Biden’s bipartisan infrastructure bill represents success in an area where Trump repeatedly failed. The Trump administration’s many attempts to declare an “infrastructure week” eventually became a joke. Even when his party controlled Congress, he couldn’t make a deal.
Likewise, his promise to repeal-and-replace ObamaCare fell apart despite unified Republican control of Congress, because Trump couldn’t lead his party to agree on a replacement plan. (During the 2016 campaign, he claimed to have a plan that would “save $’s and have much better healthcare!” During his four years in office, he never revealed it.) Democrats were willing to give him $25 billion to build his wall (another major 2016 campaign promise) in exchange for a path to citizenship for the Dreamers, but Trump couldn’t take “yes” for an answer.
Even the few deals he got done amounted to far less than he claimed. The agreement that ended his costly trade war with China did not result in the $200 billion in sales it was supposed to. The deal that replaced NAFTA was mostly just NAFTA, plus some concessions the Obama administration had already gotten during the TPP negotiations.
Trump’s lousy deal-making ability comes down to two shortcomings
- His zero-sum worldview leaves no room for a win/win outcome. He can only win if the other guy loses.
- His playbook only has one tactic: Make big demands, and then keep ratcheting up the pressure until his opponent gives in. This works fine if he holds all the cards, but in any more equal situation the other side eventually walks away.
2024. If we really do have a Biden/Trump rematch in 2024, it will be a test of the American electorate: Can a majority of voters tell the difference between hype and reality? Will they vote for a guy who puffs himself up and makes exaggerated claims of accomplishments he didn’t achieve and abilities he doesn’t have? Or will they recognize the guy who has been working hard for them and getting results?
If we can’t make that choice correctly, then I would claim it’s the American public that has suffered a severe cognitive decline.

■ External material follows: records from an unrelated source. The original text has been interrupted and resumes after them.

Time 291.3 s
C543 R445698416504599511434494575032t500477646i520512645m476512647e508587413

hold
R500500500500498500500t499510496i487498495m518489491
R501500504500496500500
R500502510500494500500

[1] As Politico wrote at the time:
The emerging agreement also addresses the looming need to raise the debt ceiling indirectly, declining to commit conservatives to supporting any hike without other budgetary austerity they have insisted on.
[2] When I use loaded terms like hostage, ransom, and terrorist, I feel obligated to explain why they’re justified.
In a negotiation, it’s normal and acceptable to threaten actions the other side won’t like if they don’t give you what you want. What tips that tactic over into hostage-taking is if you’re threatening actions that nobody wants and nobody benefits from.
That’s what happens when kidnappers threaten to kill their hostage, or a terrorist threatens to blow up the plane he’s on. Killing the hostage doesn’t benefit the kidnappers in any way, but they’re counting on the hostage’s loved ones to dislike that option even more than they do.
Same thing here. Sending the United States into default wouldn’t accomplish any purpose for Republicans, and would in fact harm the constituents they represent. But they assume that Biden and the Democrats like that option even less than they do.
[3] If Biden is reelected, he’ll face the debt ceiling again in 2025. But by then, McCarthy may no longer be speaker.
[4] If you force voters to resolve this contradiction, they’ll usually grossly exaggerate the amount of money the government spends on something they don’t like, such as foreign aid, or subsidies for art they find offensive, or welfare payments to able-bodied adults who don’t want to work. In truth, you could zero out these kinds of payments without making much of a dent in the budget deficit.
[5] The narrowness of his margin is why McCarthy can’t let the House expel indicted fraudster George Santos. If Santos had been expelled and replaced by a Democrat, McCarthy’s bill would have failed.